Brown-Eyed Girl (Travis Family #4)(34)
“Your feelings are important,” I said. “And so are your opinions. I’m trying to get a sense of how much involvement you’ll want in the wedding-planning process. Some men prefer to take part in every decision, whereas others —”
“Not me,” he said flatly. “I’ll leave all that to Bethany and Hollis. Not that I’d have a choice, anyway. But what I don’t want is for the wedding to turn into something…” He paused, trying to think of the right word.
“Una paletada hortera,” Sofia supplied. At our questioning glances, she said, “There’s not really a phrase for it in English… the best translation is ‘a shovelful of tacky.’”
Ryan laughed, the flash of humor and warmth transforming his face. “That’s exactly what I meant.”
“All right, then,” I said. “During the planning process, I’ll give you updates as things are decided. If there’s something you don’t like, I’ll shut it down. There may be a couple of things we’ll have to compromise on, but overall, the wedding will be elegant. And it will not turn into The Hollis Warner Show.”
“Thank you,” Ryan said feelingly. He looked at his watch. “If that’s it for now —”
“Wait, what about the proposal?” I asked.
A slight frown crossed his brow. “I’ll probably propose to Bethany next weekend.”
“Yes, but do you know how you’re going to do it?”
“I’ll get a ring and take her out to dinner.” His frown deepened as he saw my expression. “What’s wrong with that?”
“Nothing at all. But you could do it in a more imaginative way. We could come up with something cute and fairly easy.”
“I’m not good at cute,” Ryan said.
“Take her to Padre Island,” Sofia suggested. “Stay at a beachside villa for a night. The next morning, the two of you could go for a walk on the beach…”
“And you’ll pretend to find a message in a bottle,” I said, brainstorming.
“No, no,” Sofia interrupted, “not a bottle… a sand castle.
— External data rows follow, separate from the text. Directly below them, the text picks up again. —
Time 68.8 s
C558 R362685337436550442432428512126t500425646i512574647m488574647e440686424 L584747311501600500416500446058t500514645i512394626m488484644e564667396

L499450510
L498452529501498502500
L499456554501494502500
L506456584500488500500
We’ll hire some professional sand sculptors to do it —”
“Based off a sketch that Ryan’s provided,” I said. “He’s an architect – he can design a special sand castle for Bethany.”
“Perfect,” Sofia exclaimed, and we high-fived each other.
Ryan had been glancing back and forth between us as if he were attending a tennis match.
“Then you’ll get down on one knee and propose,” I continued, “and —”
“Do I have to take a knee when I ask her?” Ryan asked.
“No, but it’s traditional.”
Ryan rubbed the lower half of his jaw, clearly not liking the idea.
“Men used to kneel when they were being knighted,” Sofia pointed out.
“Or beheaded,” Ryan said darkly.
“Kneeling will look nicer for the pictures,” I said.
“Pictures?” Ryan’s brows lifted. “You want me to propose to Bethany with camera guys there?”
“One photographer,” I said hastily. “You’ll hardly notice him. We’ll camouflage him.”
“We’ll hide him in a sand dune,” Sofia added.
Frowning, Ryan raked his hand through the close-cut layers of his brown hair, the light picking out glints of mahogany.
I looked at Sofia. “Never mind. A camera at the proposal sounds like a shovelful of tacky to me.”
Ryan lowered his head, but not before I saw a reluctant smile emerge. “Damn it,” I heard him mutter.
“What?”
“Suggesting you as the wedding planner is turning out to be the first nice thing Hollis has ever done for me. Which means I might have to thank her.”
“You answered,” Joe said later that night in a tone of mild surprise.
I smiled, leaning back against the pillows with my cell phone in hand. “You told me to.”
“Where are you right now?”
“In bed.”
“Should I call another time?”
“No, I’m not sleeping, I always sit in bed and do some reading at the end of the day.”
“What do you like to read?”
I glanced at the pile of candy-colored novels on the nightstand and replied with self-conscious amusement, “Love stories. The kind with the happy endings.”
“Do you ever get tired of knowing how the book’s going to end?”
“No, that’s the best part. Happily-ever-afters are hard to come by in real life, even in the wedding business. But at least I can count on one in a book.”
“I’ve seen some great marriages in real life.”
“They don’t stay that way, though. Every marriage starts as a happy ending, and then it turns into a marriage.”
“How did someone who doesn’t believe in happily-ever-after end up as a wedding planner?”
I told him about my first job after graduating in fashion design, how I’d apprenticed under a New York designer for a bridal fashion label, managing the sample room, learning to analyze sales reports, developing relationships with buyers. I had worked on a few of my own designs and had even won a prize as an emerging designer. But when I’d tried to start my own label, it had never gotten off the ground. No one had shown any enthusiasm for backing me.